El 15 de septiembre de 1994 se publicó al BUEY (Boletín Oficial de la UdG) el nombramiento de Joan Olòriz como primer síndico de los estudiantes y presidente de la Comisión de Defensa de los Estudiantes. Un año más tarde, los Estatutos aprobados el 11 de octubre de 1995 consolidarían la figura, las funciones y las atribuciones del síndico o síndica de la Universidad, extendiéndolas a toda la comunidad, universitaria mediante una resolución del rector de 8 de noviembre.
El síndico Olòriz se encontró con la necesidad de «hacer crecer una figura nueva en un marco institucional en construcción». El contexto legal universitario del momento no regulaba la figura más allá de los estatutos mismos, y de una manera casi espontánea se iba implantando la figura en diferentes universidades catalanas y del Estado.
Entre septiembre de 1999 y el 2004 se desarrolla la etapa del síndico Pep Vila, un periodo en que la función de los síndicos y síndicas universitarias se reafirma.
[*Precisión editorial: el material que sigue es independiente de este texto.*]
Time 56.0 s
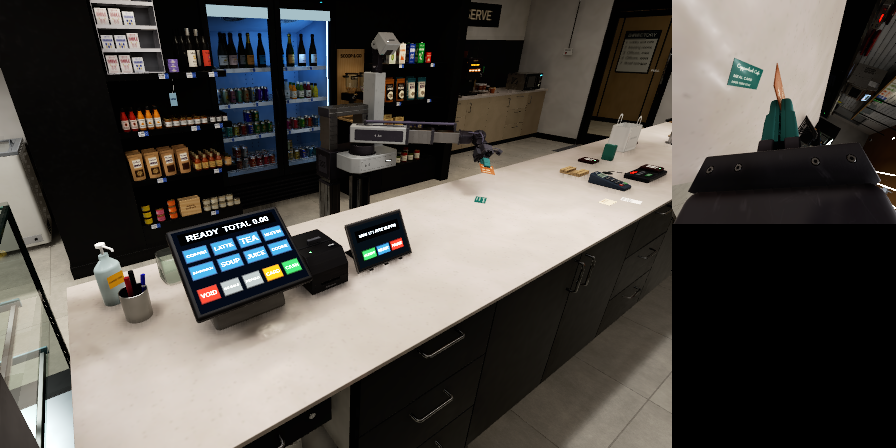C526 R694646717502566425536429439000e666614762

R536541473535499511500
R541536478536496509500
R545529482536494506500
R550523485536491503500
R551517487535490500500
La figura ya estaba presente en prácticamente todas las universidades, y las leyes estatales y autonómicas, aunque de forma sutil, empezaban a reconocerla.
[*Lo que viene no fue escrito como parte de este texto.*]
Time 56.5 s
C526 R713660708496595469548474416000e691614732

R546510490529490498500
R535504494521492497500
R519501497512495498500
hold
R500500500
En febrero del 2004 se inicia la etapa del síndico Joan Miró, hasta el 2014, la de más durada en estos treinta años. Durante estos años, Joan Miró vivió, seguramente, momentos muy «ajetreados» de la vida universitaria; son años de cambios y dificultades, de importantes volúmenes de quejas al síndico pero también de grandes avances en la consolidación de las sindicaturas.
Desde julio de 2014 y hasta febrero del 2022, «hace de síndico», como dice él mismo, Joan Manuel del Pozo: «Hacer de síndico, un cargo deauctoritas, no de potestas» que «ni manda ni sentencia, ayuda a buscar justicia». El síndico Del Pozo coincide con una época en la cual la Universidad se va dotando de mecanismos, recursos y servicios que atienden desde la estructura y el funcionamiento ordinario a cuestiones, dificultades y conflictos que anteriormente llegaban directamente a las sindicaturas.
Desde febrero del 2022, la UdG me ha otorgado el honor, la confianza y la responsabilidad de «hacer de Síndica de la Udg».
El trabajo de los síndicos y síndicas tiene que ver con el núcleo más esencial de los valores humanísticos y éticos; probablemente por eso, la definición formal de su función no ha cambiado mucho a lo largo de estos años. Sí que ha cambiado, afortunadamente, el estatus y reconocimiento jurídico y legal, con la incorporación de su regulación básica en el texto de la Ley orgánica del sistema universitario y, consecuentemente, en los Estatutos de la UdG aprobados en el 2025. Hay un lema que los síndicos y síndicas del ámbito catalán, pero también más allá, hemos adoptado como propio a lo largo de estos años: «Más justicia que derecho, más auctoritas que poder, más humanismo que burocracia». Es del Dr. Artur Juncosa, que fue síndico de la UB a la década de los 90. Este lema resume, desde mi punto de vista, y entiendo que es muy compartido dentro del colectivo de síndicos y síndicas, los ejes fundamentales de la tarea de las sindicaturas, los pilares fundamentales de nuestro trabajo y compromiso al servicio de la comunidad universitaria: el humanismo y la institucionalidad.